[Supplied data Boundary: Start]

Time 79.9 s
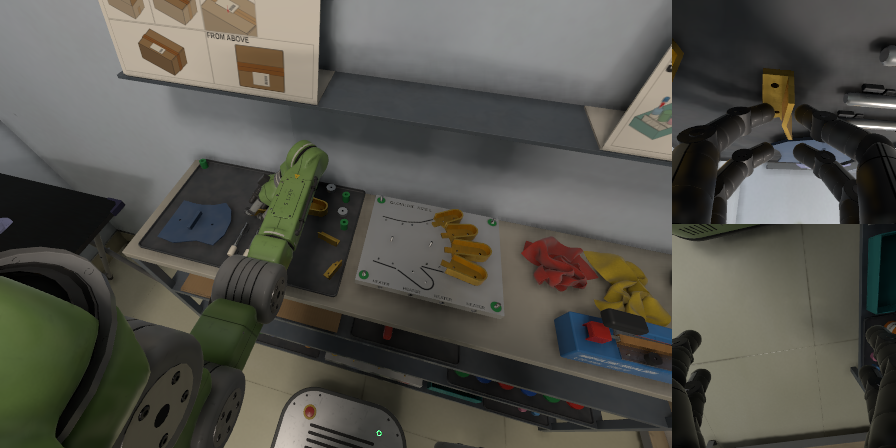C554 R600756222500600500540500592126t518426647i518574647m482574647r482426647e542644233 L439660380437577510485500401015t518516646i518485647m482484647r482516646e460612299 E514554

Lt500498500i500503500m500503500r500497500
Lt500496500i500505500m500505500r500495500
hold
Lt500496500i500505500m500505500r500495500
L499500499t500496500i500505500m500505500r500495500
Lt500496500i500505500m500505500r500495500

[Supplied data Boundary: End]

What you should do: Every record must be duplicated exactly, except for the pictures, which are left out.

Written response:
Time 79.9 s
C554 R600756222500600500540500592126t518426647i518574647m482574647r482426647e542644233 L439660380437577510485500401015t518516646i518485647m482484647r482516646e460612299 E514554

Lt500498500i500503500m500503500r500497500
Lt500496500i500505500m500505500r500495500
hold
Lt500496500i500505500m500505500r500495500
L499500499t500496500i500505500m500505500r500495500
Lt500496500i500505500m500505500r500495500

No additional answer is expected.